In other news, today is International Pixel-Stained Technopeasant Day! Jo Walton announced it last week in response to the entertaining kerfluffle caused by current SFWA VP Howard Hendrix (Ph.D.) screeding off about how writers who put their work on the Internet for free are no better than strike-breaking scabs, "pixel-stained technopeasant wretches" who're "undercutting the efforts of [their] fellow workers to gain better pay and working conditions for all."

Bwa-ha-ha.

Anyway, I'm not certified professional quality as of yet (though I'm trying!), but in honor of the day I'm finally gonna turn this Obligatory Vanity Domain into a real Author's Official Web Site. Which is to say, I'm going to build the "Recently Published" RSS for the front page (although "recently" is sort of a relative term by now) and also put some excerpts, reprints, and freebies up where y'all can read 'em.

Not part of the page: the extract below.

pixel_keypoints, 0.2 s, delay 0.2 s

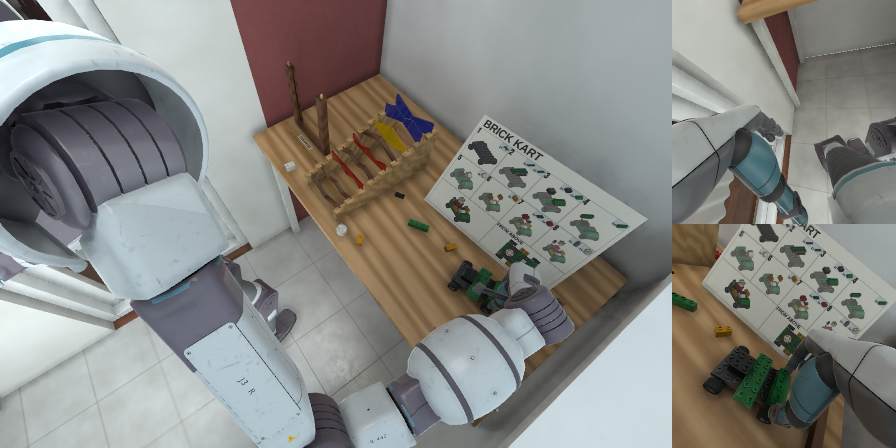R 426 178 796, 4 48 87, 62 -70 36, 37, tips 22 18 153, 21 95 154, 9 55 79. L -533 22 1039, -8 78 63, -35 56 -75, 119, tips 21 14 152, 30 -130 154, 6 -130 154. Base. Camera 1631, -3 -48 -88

Check back throughout the day. Changes will be on-going and stuff will be showing up. After I'm done I'll put a more general update at BurnzPost pointing out choice places one might spend one's time drinking all that free milk from the cow y'all ain't having to buy. So to speak.

21:56 MDT: Recent Publication list is now up. Sorry it took so long. Will post excerpts, reprints, and other freebies over the week.

In other other news, I am just now today turned 31. Woot. Given that 31 is not a number that brims with frothy excitement--"Yay! It's my tenth anniversary of being legal to drink in the U.S.! Let's go out for a beer!"--it was a pleasant surprise to hear that Jo had declared it a special day for all minimally techno-savvy writers. (It also being Shakespeare's birthday doesn't hurt.)

OK, enough of that. Let's go out for a beer.